Common Mistakes in Workers’ Compensation Audits
Being charged an additional premium doesn’t automatically mean the auditor made a mistake. Workers’ compensation premiums are complicated things, so mistakes are pretty common. Below are a few of the most common errors:
- Including items in payroll that shouldn’t be there
- Using the wrong class codes for employees
- Changing your experience modifier
- Charging for an insured subcontractor
- Including exempt workers in the payroll
How to Make a Workers’ Comp Audit Easier
Every company that problems workers’ compensation insurance reviews policies at the top of their terms, thus you can’t avoid Associate in Nursing audit. However, you'll create the audit method easier if you choose pay-as-you-go workers’ compensation.
Pay-as-you-go Workers’ comp could be a payment set up wherever your nondepository financial institution charges you whenever you run payroll.
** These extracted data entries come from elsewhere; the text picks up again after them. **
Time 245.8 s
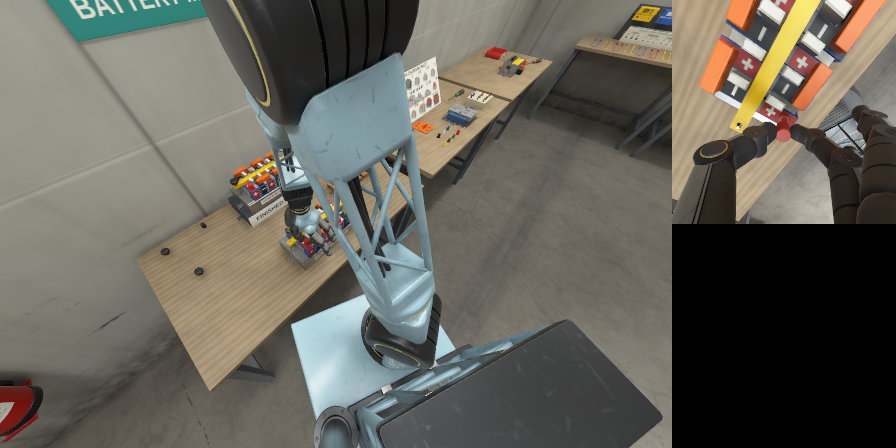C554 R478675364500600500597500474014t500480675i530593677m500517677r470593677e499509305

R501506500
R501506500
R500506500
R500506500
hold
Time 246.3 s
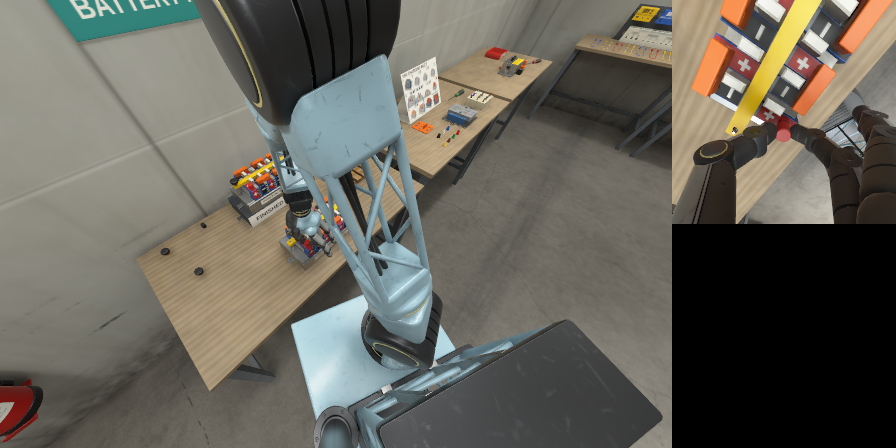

This typically needs you to transfer or enter your payroll info to the insurer’s platform manually. However, some payroll firms will integrate together with your nondepository financial institution to transfer your information and pay your premium mechanically.
The big point here is that a pay-as-you-go set up means that your workers’ compensation premium is a lot of correct. Your nondepository financial institution still must audit your policy as a result of there might be errors in classifications or remuneration however pay-as-you-go plans typically lead to smaller premium changes.